At an AI meetup in San Francisco someone said this: “Imagine a newsroom where yo...

hn_throwawa_100 · on June 14, 2023

> "Beware of first-hand ideas!" exclaimed one [...] "First-hand ideas do not really exist. They are but the physical impressions produced by love and fear, and on this gross foundation who could erect a philosophy? Let your ideas be second-hand, and if possible tenth-hand, for then they will be far removed from that disturbing element — direct observation." – E.M. Forster's 1909 short story "The Machine Stops"

Groxx · on June 14, 2023

^ The Machine Stops is really shockingly good at its predictions. When reading, remember that moving pictures were brand new, and color photography had just become a thing you could do outside a lab / highly specialized setups. Radio communication had just started to be used by governments. While it's describing the life of a fully-online Influencer™.

CatWChainsaw · on June 20, 2023

And I don't expect its predictions to suddenly falter, either.

bitwize · on June 14, 2023

Sounds like a Wikipedia editorial policy.

theptip · on June 14, 2023

The problem with this claim is it’s objectively not how OpenAI works. First, they pay contractors to do RLHF so that’s a limited new source of data. More importantly, they have a huge user base generating new content (conversations) and rating it too! I think one could be suspicious of including responses generated by the model, but the user generated text from ChatGPT is not going to be AI generated, so you grow your corpus that way.

If you just slurp all AI content sure, you get the collapse this paper talks about. But if you only ingest the upvoted conversations (which could still be a lot of data, and is also a moat by the way) what then?

The other reason I find this line of argument overly pessimistic is we haven’t seriously started to build products where this gen of LLMs converse with humans in speech; similar opportunities to curate large datasets there too.

Finally, there is no reason OpenAI cannot just hire domain experts to converse with the models, or otherwise build highly curated datasets that increase the average quality. They have billions of dollars to throw at GPT-5; they could hire hundreds of top tier engineers, mathematicians, economists, traders, or whatever, full time for years just debating and tutoring GPT-4 to build the next dataset. The idea that slurping the internet is the only option seems pretty unimaginative to me.

istjohn · on June 14, 2023

They wouldn't be able to finance the creation of new content that would constitute more than a rounding error compared to all the writing produced by humanity in all of history that they got for almost nothing. The opportunities for new training data are in non-public documents like internal corporate and government documents and communication and private text messages and chat transcripts. After that, you have non-text sources like video and audio. Imagine paying people a few bucks per week to use an app that records all audio all the time, anonymizes it, and incorporates it into a training corpus, or paying for access to home security cam footage and audio. McDonalds could create a new revenue stream by recording all human speach and activity in every one of its kitchens and dining rooms.

throwuwu · on June 14, 2023

Do they have to start over from scratch or can they use all of the data they currently have and then either add more scraped data that has been curated by humans or just outright buy data that isn’t publicly available.

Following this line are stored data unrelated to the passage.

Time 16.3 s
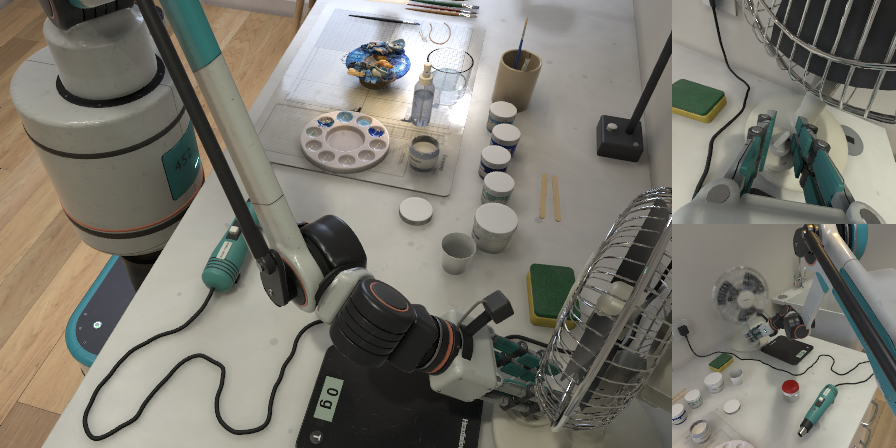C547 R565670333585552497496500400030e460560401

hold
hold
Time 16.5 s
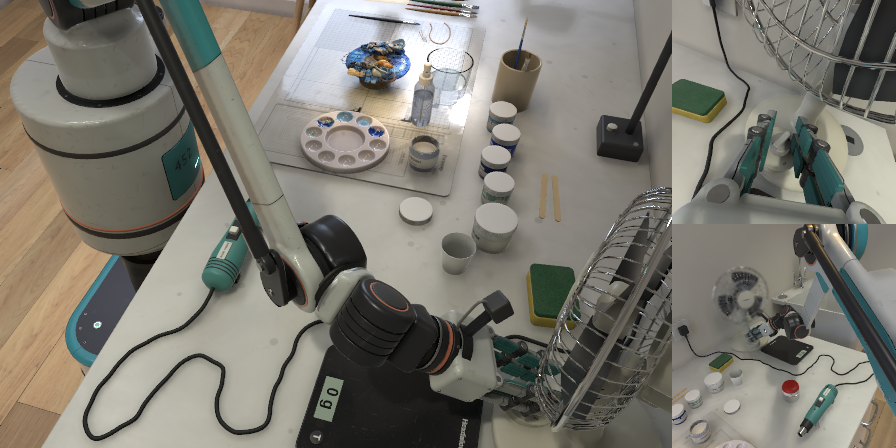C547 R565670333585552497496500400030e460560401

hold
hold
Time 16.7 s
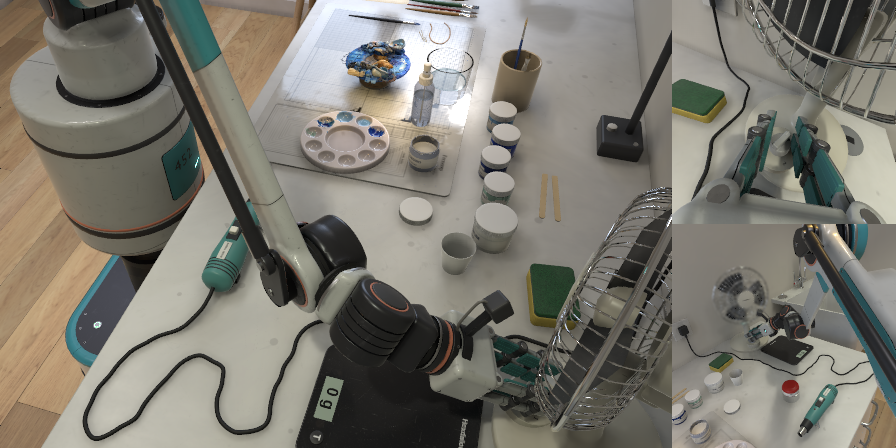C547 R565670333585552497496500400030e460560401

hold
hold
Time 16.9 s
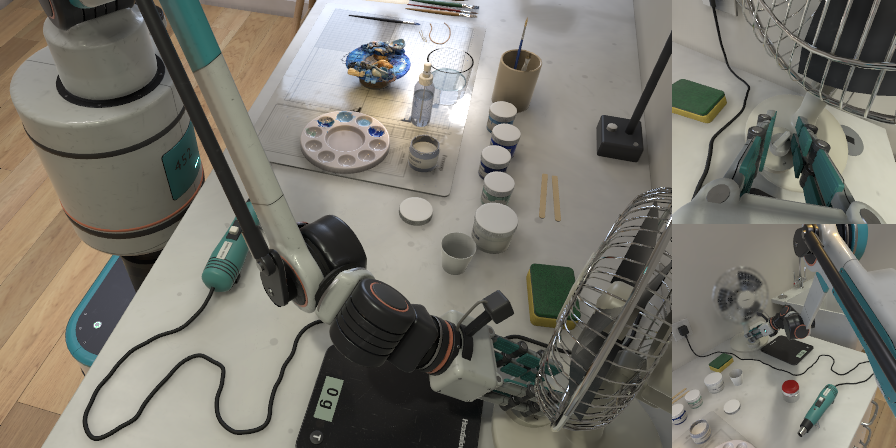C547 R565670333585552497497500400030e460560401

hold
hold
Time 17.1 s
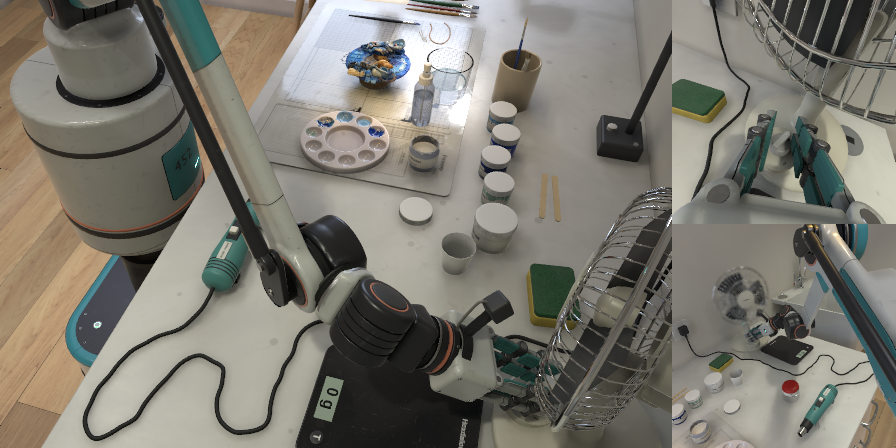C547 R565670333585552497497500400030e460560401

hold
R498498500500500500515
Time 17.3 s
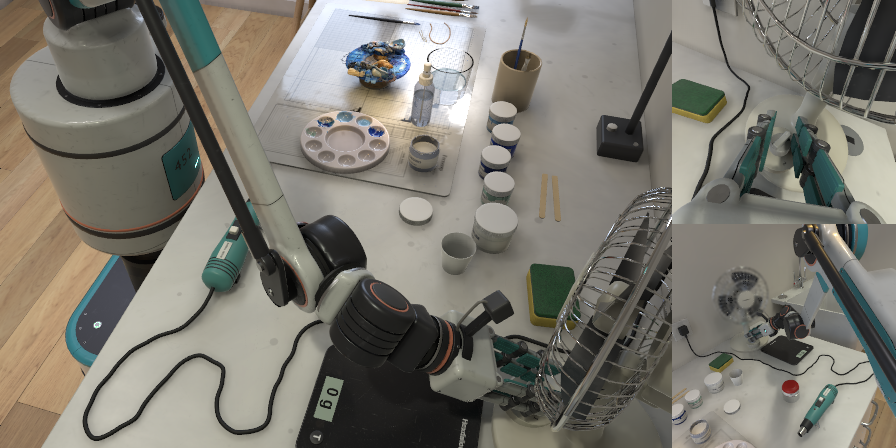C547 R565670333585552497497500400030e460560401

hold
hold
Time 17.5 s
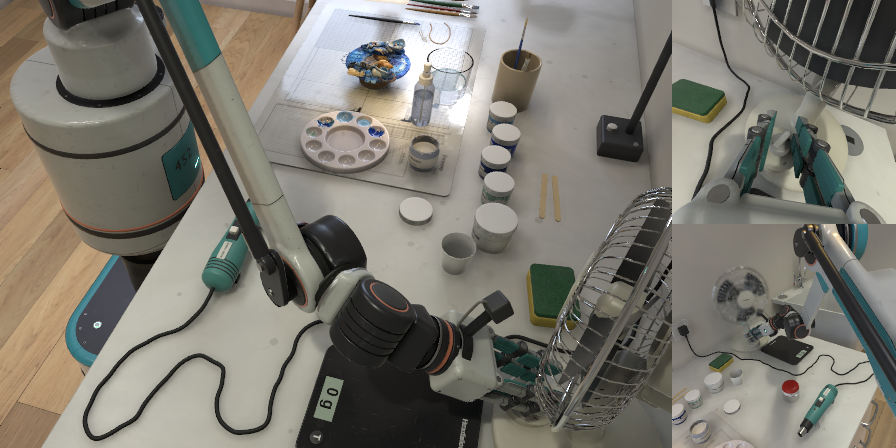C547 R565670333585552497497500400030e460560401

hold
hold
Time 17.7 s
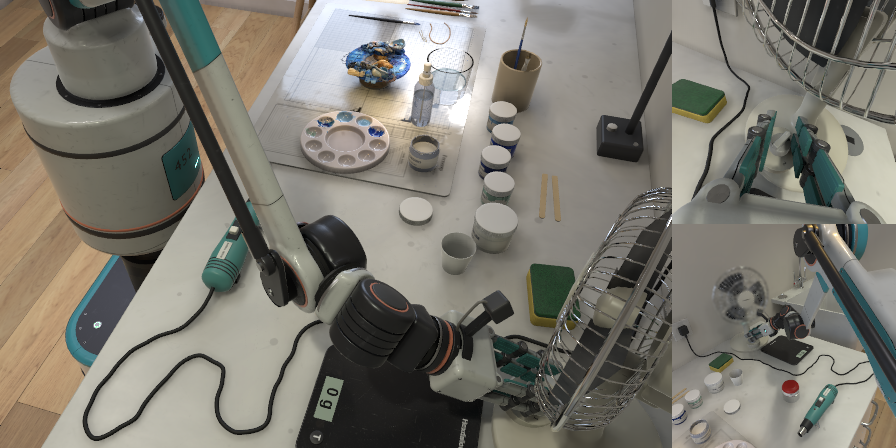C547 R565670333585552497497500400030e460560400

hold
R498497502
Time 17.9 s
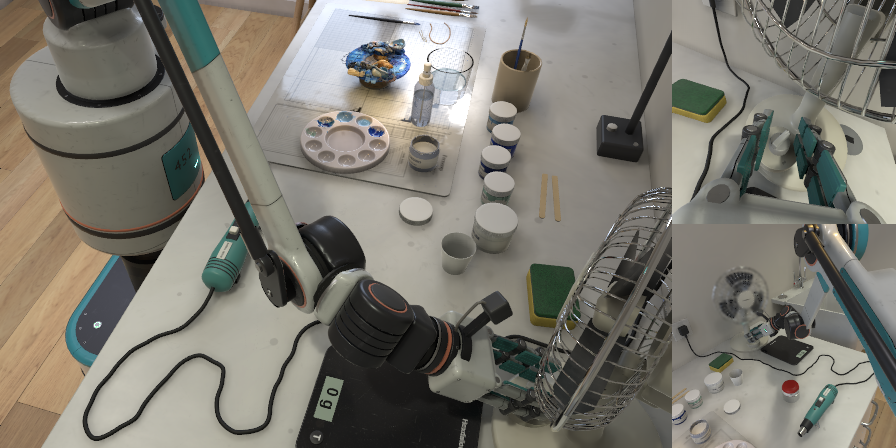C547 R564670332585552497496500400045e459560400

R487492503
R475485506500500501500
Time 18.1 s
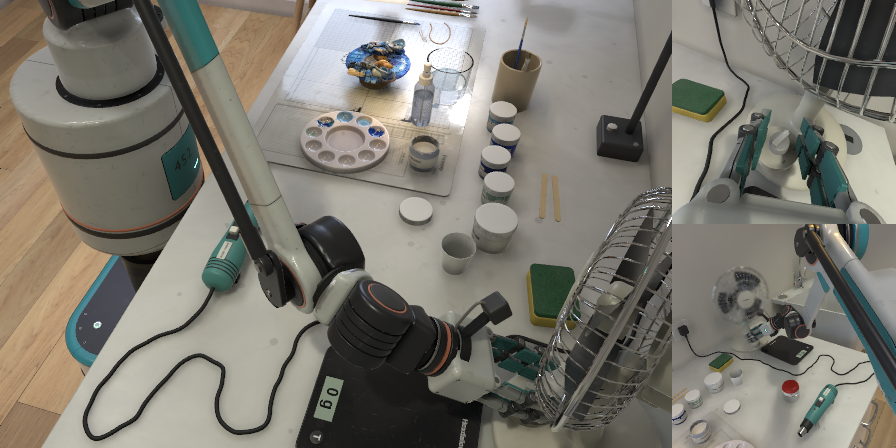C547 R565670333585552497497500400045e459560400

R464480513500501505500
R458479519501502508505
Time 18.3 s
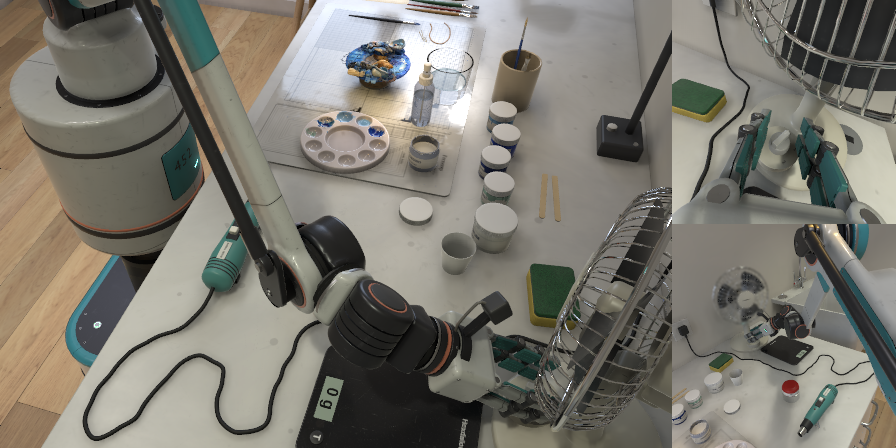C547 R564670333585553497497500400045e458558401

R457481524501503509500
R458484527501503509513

Considering that RLHF took GPT-3 from a text completion model to an instruction following chat bot, you could use expert feedback to fine tune the model in whatever domains you wanted or a mixture of domains to produce an even more generally capable model.

moonchild · on June 14, 2023

> there is no reason OpenAI cannot just hire domain experts to converse with the models

If it didn't work for cyc...

MSFT_Edging · on June 14, 2023

> But if you only ingest the upvoted conversations

given how prolific bot farms/karma farms/etc are, you might still end up in the same spot with this criteria.

Dylan16807 · on June 14, 2023

> Imagine a newsroom where you have to produce a daily newspaper and you suddenly stop getting feeds from the outside world.

https://mwichary.medium.com/one-hundred-and-thirty-seven-sec...

Buttons840 · on June 14, 2023

I've seen this in reinforcement learning often, where the output of the model becomes its own training data. Once you hit the edge of the replay buffer things sometimes take a stark turn for the worse, as the model's initial failures are forgotten.

flangola7 · on June 14, 2023

Our source is still only other humans. I don't think this will be a long-term problem.

DennisP · on June 14, 2023

The trick will be figuring out what part of your training data was actually made by humans.

castis · on June 14, 2023

Run it through an LLM and see if it gets the disease?

DennisP · on June 14, 2023

But a single document doesn't break the LLM. The problem happens when lots of training documents were AI-generated.

flangola7 · on June 14, 2023

> The trick will be figuring out what part of your training data was actually made by humans.

My point was that this will not be necessary for the same reason it isn't necessary to filter out human-made content.

issore · on June 14, 2023

Sounds like human society right now; remember the past, preserve it, recite it, protect it.

We’re just reviewing our prior stats and insuring they do not deviate too much such that the wrong people would be impacted.